Defendant was tried and convicted of failing to report that he had run his automobile over a child on a bicycle, causing the child serious injuries (Code Ann. 68-1623, 68-9926); and he now appeals from the order overruling his motion for new trial, enumerating that ruling as error. Held:
1. (a) Defendant complains in special ground 1 of the motion for new trial that the trial court erred in overruling his motion to strike the testimony of the state's witness, Craig Mallory. The ground of the motion to strike was that "his testimony shows that it is tainted with duress and coercion and fear on his part," which was based upon Mallory's testimony on cross examination that a deputy sheriff hit him on the night in question. However, as the trial court correctly ruled, the fact that the witness may have been hit by the police that night did not necessarily mean that he was under coercion at the time of trial, some seven months later. The witness testified that the concealment of his knowledge of the affair was "bothering" him and "getting on [his] nerves," prompting him to testify as he did, and that approximately a week after the incident when he made a statement to the police he was not afraid. Contrary to the assertion made in support of the motion to strike, the testimony of the witness at trial did not show that it was made out of fear. This was not a motion addressed to a coerced confession or prior statement given under duress but was one made at trial to testimony adduced at trial. Under the circumstances here, the credibility of this witness was a matter to be determined by the jury under proper instructions from the court. Code 38-1805. Special ground 1 is without merit.
(b) The court adequately charged the jury with respect to the credibility of the witnesses, there was no request to charge further on this subject, and special ground 6, complaining of the failure to charge further, is without merit.
2. There is ample evidence to support the verdict, and the general grounds of the motion for new trial are without merit. Chatman v. State, 8 Ga. App. 842 (1) (70 SE 188); Widener v. State, 9 Ga. App. 302 (70 SE 1119).
3. Defendant urges in special ground 8 "that the record in this case shows bias and prejudice by the state in the prosecution of this case, and that the state used unfair tactics to such an extent that the defendant was denied a fair trial and due process of law." We find no merit in this ground.

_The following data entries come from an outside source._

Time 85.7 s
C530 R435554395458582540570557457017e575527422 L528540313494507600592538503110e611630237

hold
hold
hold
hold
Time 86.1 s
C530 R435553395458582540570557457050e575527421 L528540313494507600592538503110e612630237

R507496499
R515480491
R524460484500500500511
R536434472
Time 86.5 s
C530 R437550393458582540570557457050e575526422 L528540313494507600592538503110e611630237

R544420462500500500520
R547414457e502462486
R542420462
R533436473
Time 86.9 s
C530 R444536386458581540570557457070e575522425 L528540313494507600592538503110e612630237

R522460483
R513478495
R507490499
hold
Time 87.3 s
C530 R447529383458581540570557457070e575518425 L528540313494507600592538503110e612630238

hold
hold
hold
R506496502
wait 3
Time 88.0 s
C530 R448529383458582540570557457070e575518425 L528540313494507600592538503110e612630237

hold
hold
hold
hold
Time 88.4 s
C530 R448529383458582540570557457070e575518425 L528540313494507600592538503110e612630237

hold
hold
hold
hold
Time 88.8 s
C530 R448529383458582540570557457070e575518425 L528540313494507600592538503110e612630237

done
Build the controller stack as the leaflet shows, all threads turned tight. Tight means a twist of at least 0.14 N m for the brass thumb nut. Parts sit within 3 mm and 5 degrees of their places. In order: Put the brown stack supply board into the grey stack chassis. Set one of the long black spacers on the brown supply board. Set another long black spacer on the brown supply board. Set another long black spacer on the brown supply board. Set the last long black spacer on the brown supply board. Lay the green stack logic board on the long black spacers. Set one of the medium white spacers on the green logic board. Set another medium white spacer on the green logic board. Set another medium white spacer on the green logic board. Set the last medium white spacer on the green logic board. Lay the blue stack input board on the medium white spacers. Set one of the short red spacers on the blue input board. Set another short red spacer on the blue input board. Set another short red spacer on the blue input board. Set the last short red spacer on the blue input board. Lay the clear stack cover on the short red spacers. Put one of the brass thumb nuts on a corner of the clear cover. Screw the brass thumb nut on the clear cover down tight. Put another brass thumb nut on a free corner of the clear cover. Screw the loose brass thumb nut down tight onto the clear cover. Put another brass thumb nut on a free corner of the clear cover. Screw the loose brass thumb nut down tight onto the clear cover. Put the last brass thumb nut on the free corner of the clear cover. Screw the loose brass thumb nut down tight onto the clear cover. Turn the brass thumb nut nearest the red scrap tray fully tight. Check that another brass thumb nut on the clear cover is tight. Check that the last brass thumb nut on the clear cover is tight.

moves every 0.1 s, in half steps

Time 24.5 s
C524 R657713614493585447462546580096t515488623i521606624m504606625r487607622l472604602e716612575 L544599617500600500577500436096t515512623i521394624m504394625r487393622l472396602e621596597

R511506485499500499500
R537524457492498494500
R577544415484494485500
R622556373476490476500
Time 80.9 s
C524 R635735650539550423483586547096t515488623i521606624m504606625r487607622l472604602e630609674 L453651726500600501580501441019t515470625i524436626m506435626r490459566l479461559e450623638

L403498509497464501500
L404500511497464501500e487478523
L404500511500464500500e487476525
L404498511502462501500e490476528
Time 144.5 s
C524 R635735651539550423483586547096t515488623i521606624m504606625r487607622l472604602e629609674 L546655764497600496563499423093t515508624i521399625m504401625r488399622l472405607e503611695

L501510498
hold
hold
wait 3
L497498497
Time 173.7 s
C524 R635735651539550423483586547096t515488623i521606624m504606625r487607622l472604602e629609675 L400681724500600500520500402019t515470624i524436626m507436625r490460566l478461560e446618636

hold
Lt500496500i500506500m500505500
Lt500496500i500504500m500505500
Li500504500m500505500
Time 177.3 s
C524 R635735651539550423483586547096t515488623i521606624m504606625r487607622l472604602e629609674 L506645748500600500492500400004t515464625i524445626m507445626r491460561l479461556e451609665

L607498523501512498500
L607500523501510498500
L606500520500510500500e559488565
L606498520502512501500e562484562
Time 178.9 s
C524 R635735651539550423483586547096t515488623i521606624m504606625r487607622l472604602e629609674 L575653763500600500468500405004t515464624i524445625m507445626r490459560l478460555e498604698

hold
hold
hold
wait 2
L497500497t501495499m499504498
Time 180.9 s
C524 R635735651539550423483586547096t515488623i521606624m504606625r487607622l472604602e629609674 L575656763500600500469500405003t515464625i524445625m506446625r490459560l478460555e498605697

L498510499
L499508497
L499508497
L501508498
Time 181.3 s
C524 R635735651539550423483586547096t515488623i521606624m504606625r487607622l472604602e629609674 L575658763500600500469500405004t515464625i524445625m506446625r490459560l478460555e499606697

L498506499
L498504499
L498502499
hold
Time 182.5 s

4. Special grounds 2, 5, and 7 seek to raise questions for the first time in the motion for new trial, and an attack upon the accusation is made for the first time in this court. "We have held in the past and so hold now that a party cannot sit idly by and ignore what appears to him to be an injustice, in the hope of a favorable verdict, and then complain when these hopes are denied him by an unfavorable one." Strozier v. State, 231 Ga. 140
, 141 (1) (200 SE2d 762
5. Special grounds 3 and 4 attack the following charge: "Alibi as a defense should be established to the reasonable satisfaction of the jury, but not necessarily beyond a reasonable doubt." While this charge is verbatim with the one approved in Young v. State, 225 Ga. 255
, 256 (3) (167 SE2d 586
), the Supreme Court has recently reversed its position and held the following charge to be constitutionally infirm and erroneous: "Alibi as a defense should be established to the reasonable satisfaction of the jury, and not beyond a reasonable doubt." Patterson v. State, 233 Ga. ---- (Decided Feb. 5, 1975.). In that case the error was not held to be reversible because defense counsel had requested the erroneous charge. That situation does not obtain here, however, and under the authority of Patterson, which cites with approval Parham v. State, 120 Ga. App. 723 (171 SE2d 911)
, which cited Young with disapproval, we hold the giving of this charge was reversible error requiring the grant of a new trial.